Model performance metrics: ROC, Conf Matrix, compare to single models
Hi tidymodels/stacks team,
I love the stacks package but cannot find any documentation to obtain model performance metrics, akin to the tidymodels workflow pipeline.
I am interested in comparing the model performance of the stacks model to my single model workflows generated using workflowsets.
For this, I would like to plot ROC and obtain sensitivity/specificity and confusion matrix values, not just obtain a single AUC at the end.
This is my current code in {stacks}. Any help would be greatly appreciated. Thanks!

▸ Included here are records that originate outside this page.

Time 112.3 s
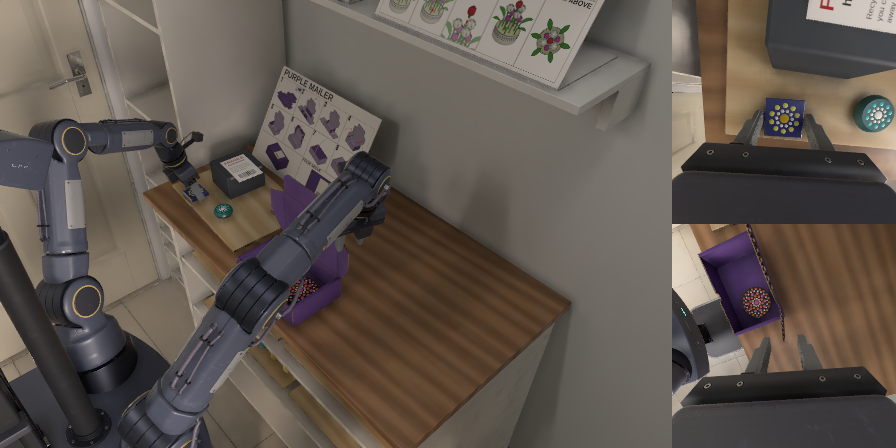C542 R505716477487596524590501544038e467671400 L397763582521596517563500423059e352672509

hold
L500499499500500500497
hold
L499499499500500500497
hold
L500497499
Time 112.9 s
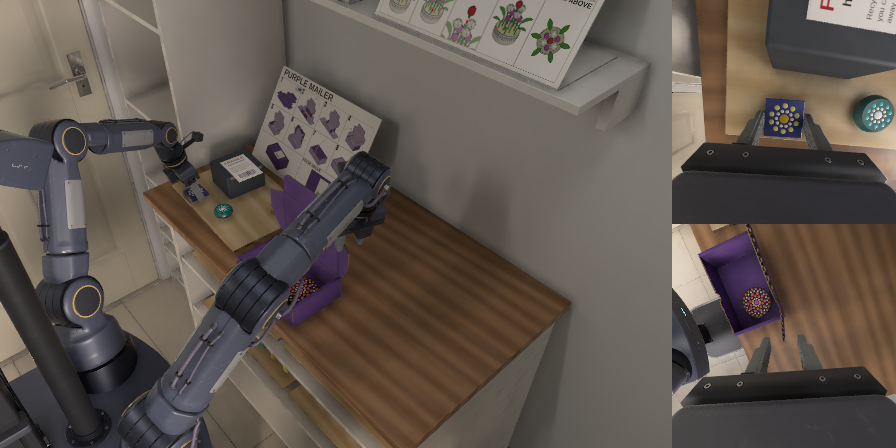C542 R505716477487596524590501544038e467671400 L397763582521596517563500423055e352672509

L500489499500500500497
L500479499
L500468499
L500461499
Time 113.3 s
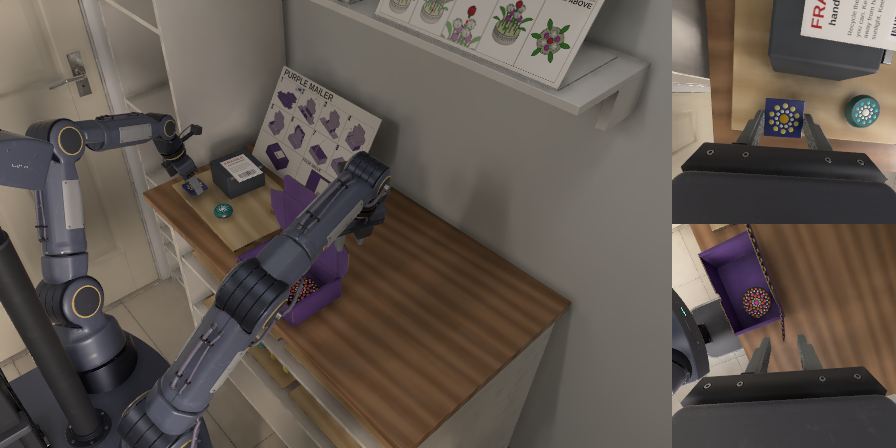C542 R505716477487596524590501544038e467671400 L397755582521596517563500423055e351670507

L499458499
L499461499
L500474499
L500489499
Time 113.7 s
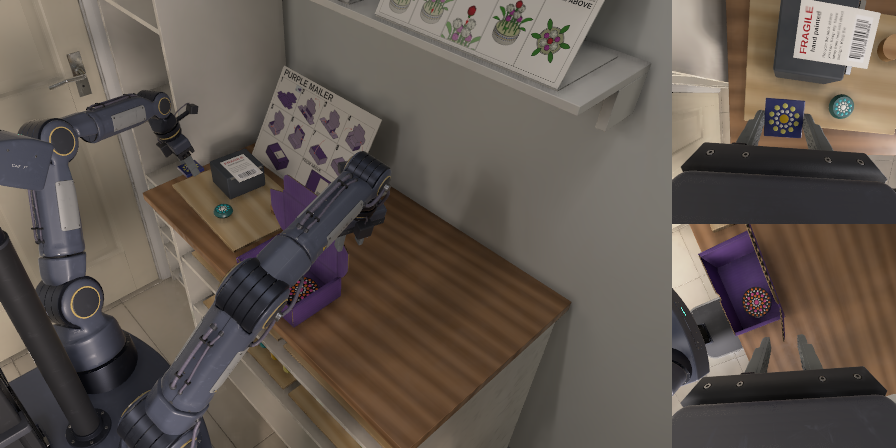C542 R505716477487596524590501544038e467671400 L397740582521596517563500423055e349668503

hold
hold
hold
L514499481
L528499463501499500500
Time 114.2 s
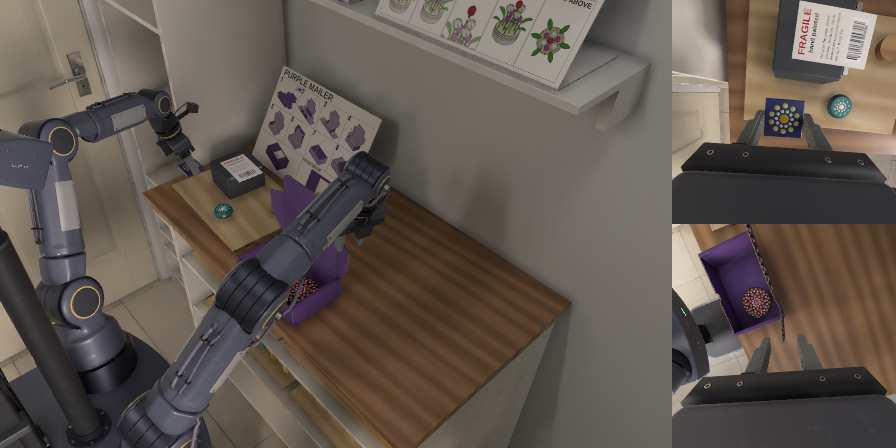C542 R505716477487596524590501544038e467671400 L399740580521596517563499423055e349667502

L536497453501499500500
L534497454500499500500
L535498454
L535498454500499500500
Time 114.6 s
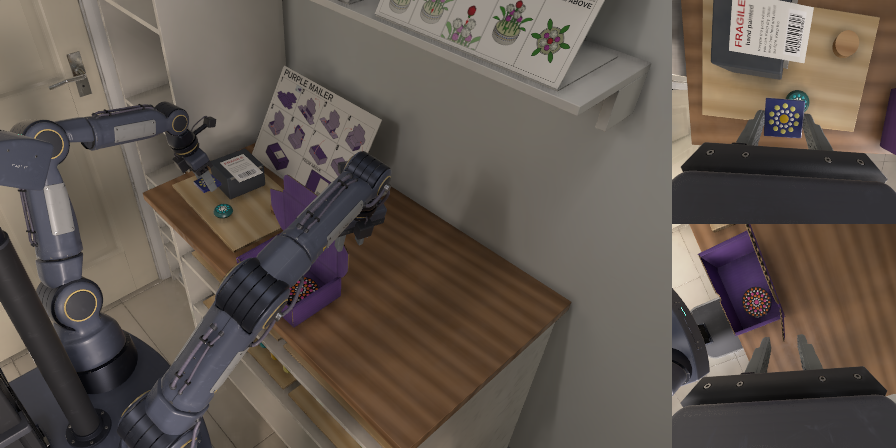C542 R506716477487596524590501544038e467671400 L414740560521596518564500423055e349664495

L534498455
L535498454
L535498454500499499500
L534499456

########################################################################
# Define resampling and basic recipe
########################################################################
set.seed(1234)
cores <- parallel::detectCores() - 1 # determine number of cores
d_folds <- vfold_cv(d, v = 10, repeats = 5, strata = status) # creates cross validation
keep_pred <- control_resamples(save_pred = TRUE, save_workflow = TRUE)
ctrl_grid <- control_stack_grid() # use same control settings as in numeric response setting
log_recipe <- recipe(status ~., data = d) %>% step_log(all_predictors())
status_wkfl <- workflow() %>% add_recipe(log_recipe)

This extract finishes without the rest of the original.